Situated in an isolated location well off the Old Summer Road and looking somewhat like a Swiss chalet in design, Aleksandr's house was solidly constructed from heavy timber and surrounded by equally sturdy wooden fencing. Out of the front of the building lie massive cubes of ice cut from nearby Kuydusun River for use as drinking water, and a heap of chopped logs for heating. The amount of physical work in chain sawing the ice and cutting the logs would have been extraordinary.
We recalled Ed's parents-in-law with whom we had the fortune to meet and stay with in Sinsk on the first leg of our Anarbarskiy journey. Ed had told us that until the very recent advent of central heating, most of his father-in-law's life in summer was taken up preparing wood for winter season, and then in winter sawing chunks of ice on a regular basis from the river for their water supply. It was sheer hard physical work. But heat is life in these extreme cold regions; and a life here is certainly not for the faint-hearted.

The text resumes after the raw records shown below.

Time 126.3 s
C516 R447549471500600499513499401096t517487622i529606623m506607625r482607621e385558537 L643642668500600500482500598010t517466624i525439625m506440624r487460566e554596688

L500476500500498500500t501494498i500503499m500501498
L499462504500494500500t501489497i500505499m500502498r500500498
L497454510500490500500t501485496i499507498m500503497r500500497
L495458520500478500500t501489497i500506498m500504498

And this time we left no chances to the cold. Donning all our cold weather gear was as usual, not a lot of fun with Alan cursing and swearing that he couldn't get his mittens on over his thermal gloves. Meanwhile Yura patiently - or pityingly - looked on.
Aleksandr was there to meet us. A diminutive, friendly man who apparently spoke no English at all, explained somehow through Yura that he was a former jockey who had turned to raising horses for a living. Looking out onto his large herd, we were saddened with the knowledge that most of the little Yakut ponies were destined for the slaughterhouse. As mentioned, it was something about which Alan and I squeamishly never felt at all comfortable.
We had visited another horse herder property (refer "Snowmobile Trip to the Horse http://v2.travelark.org/travel-blog-entry/crowdywendy/13/1590139588) on our Anabarskiy journey and were in awe of these cute woolly ponies that must be some of the toughest horses on earth. At around only 13 to 14 hands high (or around 140 cm from
hoof to withers), the ponies looked to be put together by a committee with a
great sense of humour. Coarse-headed with upside down necks, pointy rumps and
stumpy short legs, they were at the far end of the bell-shaped curve of equine
beauty. But I had to
totally admire these hardy little fellows, with their lovely nature and adorable
sweet faces.
The Yakut horse is thought to be related to the robust
Mongolian Pony and also the much famed ancient Przewalski's Horse of southern
Russia and Mongolia. They have ingeniously adapted to the harsh cold
environment; being able to forage out vegetation buried deep beneath the snow
and by developing unique morphological adaptations to the sub-Arctic climate.
They have acclimatised their requirements in line with seasonal phases by accumulating high fat levels during the short vegetative growing season and lowering their metabolism in winter. Furthermore, they grow extraordinarily thick coats in winter. These horses exist with no shelter and their ability to withstand such climate extremes is nothing short of miraculous.
In Sakha, the Yakut horses are used as an
important source of meat protein, as well as for transport. Like our first horse herder Yuri, Aleksandr was keen to tell us that Sakha people never eat working horses.
Yura left us to talk with Aleksandr while we ploughed around the manure-laden paddocks talking to the ponies. Yura had asked us whether we wanted to ride but it was so cold that even for me it was totally out of the question. Needless to say, it certainly wasn't on Alan's agenda. As he always said, having trudged around behind me for years while I was actively competing in equestrian events, he had had enough of horses to last him a life time....
The ponies were all in good condition and were extremely inquisitive and friendly. One little buckskin coloured fellow was particularly friendly and followed us everywhere; the rest of the herd followed warily.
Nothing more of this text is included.